As far as I can tell, at this moment, the only explanation for the existence of excess energy in any capacitor-like system, be it Bedini's caps and batteries or Meyers fuell cell, is the more than likely existence of a super-polarized dielectricum somewhere between the capacitor plates. It appears that in all these systems electrolytic capacitors are being created, with various qualities, depending on things like the used materials and liquids. However, it is clear that such a polarized dielectricum provides an electric field and that the energy for that comes from the vacuum, as explained by Prof. Turtur: http://www.wbabin.net/physics/turtur1e.pdf (page 10-14).

The key to obtaining this energy source and utilizing it, can be found in Bedini's and Meyers technologies (as well as Stiffler) and the understanding of how an electrolytic capacitor works.

The dielectric layer formed in a normal electrolytic capacitor is very thin, and such that the dielectric breaks down at about 125% of the normal operating voltage. So, normally, the dielectric can never be polarized very strong, because the polarization is induced using a field created by the capacitor plates because of an electron flow from one plate to the other.
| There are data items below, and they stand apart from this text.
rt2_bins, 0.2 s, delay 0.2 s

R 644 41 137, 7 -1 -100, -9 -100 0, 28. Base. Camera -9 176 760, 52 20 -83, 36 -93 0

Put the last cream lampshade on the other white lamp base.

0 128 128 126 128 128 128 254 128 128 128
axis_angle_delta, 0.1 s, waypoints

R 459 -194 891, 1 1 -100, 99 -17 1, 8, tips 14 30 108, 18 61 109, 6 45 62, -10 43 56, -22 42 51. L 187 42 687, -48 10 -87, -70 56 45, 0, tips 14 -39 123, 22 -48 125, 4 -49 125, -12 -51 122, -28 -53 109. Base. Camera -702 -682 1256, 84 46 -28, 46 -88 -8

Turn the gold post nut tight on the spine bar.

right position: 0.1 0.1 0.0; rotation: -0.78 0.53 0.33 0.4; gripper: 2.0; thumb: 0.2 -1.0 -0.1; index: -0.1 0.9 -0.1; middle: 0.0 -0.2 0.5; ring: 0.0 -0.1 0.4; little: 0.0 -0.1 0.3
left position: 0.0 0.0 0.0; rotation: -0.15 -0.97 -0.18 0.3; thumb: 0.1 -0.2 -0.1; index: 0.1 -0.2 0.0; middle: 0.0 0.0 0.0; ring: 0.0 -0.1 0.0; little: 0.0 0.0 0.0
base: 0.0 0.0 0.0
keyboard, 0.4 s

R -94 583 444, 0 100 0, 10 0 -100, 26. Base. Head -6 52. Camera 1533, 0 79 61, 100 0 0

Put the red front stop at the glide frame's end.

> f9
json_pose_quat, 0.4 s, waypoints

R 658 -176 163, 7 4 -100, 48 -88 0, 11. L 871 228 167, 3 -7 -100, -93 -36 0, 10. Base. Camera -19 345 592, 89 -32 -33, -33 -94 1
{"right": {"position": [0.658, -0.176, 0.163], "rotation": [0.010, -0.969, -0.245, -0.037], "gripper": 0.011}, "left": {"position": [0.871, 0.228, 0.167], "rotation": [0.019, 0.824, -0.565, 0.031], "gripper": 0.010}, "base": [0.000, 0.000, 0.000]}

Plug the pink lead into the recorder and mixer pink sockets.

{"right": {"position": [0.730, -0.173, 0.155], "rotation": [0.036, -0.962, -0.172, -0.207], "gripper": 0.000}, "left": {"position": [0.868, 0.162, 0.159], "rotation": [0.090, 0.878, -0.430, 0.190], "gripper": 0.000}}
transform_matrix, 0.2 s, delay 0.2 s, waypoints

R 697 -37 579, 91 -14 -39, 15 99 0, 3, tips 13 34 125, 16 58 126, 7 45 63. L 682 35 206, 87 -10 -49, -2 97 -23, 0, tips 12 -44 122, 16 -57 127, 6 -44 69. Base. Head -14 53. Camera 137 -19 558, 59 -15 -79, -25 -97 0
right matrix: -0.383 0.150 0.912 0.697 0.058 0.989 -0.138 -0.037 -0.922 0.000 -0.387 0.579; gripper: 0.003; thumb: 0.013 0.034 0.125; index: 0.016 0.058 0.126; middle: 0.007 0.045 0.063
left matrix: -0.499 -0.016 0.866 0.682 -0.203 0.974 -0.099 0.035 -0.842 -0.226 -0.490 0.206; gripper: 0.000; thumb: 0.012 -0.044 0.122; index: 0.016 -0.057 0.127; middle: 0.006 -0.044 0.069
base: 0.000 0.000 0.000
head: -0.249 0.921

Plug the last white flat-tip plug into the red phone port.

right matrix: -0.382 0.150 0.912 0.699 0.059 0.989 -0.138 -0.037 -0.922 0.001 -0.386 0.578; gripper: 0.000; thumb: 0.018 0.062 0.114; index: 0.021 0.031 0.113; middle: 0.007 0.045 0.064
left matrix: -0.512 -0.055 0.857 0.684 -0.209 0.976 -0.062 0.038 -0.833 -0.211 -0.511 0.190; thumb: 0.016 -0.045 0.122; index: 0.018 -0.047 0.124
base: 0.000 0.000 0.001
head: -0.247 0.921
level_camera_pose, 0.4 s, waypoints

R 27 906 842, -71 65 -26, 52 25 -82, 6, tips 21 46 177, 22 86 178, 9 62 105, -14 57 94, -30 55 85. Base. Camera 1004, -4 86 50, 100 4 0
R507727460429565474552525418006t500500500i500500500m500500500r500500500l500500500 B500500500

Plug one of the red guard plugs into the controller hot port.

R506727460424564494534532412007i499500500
So, at 125% of the normal operating voltage, the dielectricum shorts out and no further polarization is possible.

However, an electro(-magnetic) field can exist of its own, without need for any charge carriers (electrons). So, if you would polarize the dielectricum with an electro-magnetic or electric field, the maximum polarization possible is no longer bound by the dielectric break-down properties of the dielectric.

What you apparantly get then, is a super-polarized dielectricum in between capacitor plates and an electrolyte, which creates an electric field that is much stronger than the field created by the capacitor plates. Since under normal circumstances, these two opposing(!) fields are of comparable strength, the net field in the dielectricum is relatively small or even close to zero, so the polarization inside the dielectricum cannot maintain itself, it is weakened by the field of the capacitor plates.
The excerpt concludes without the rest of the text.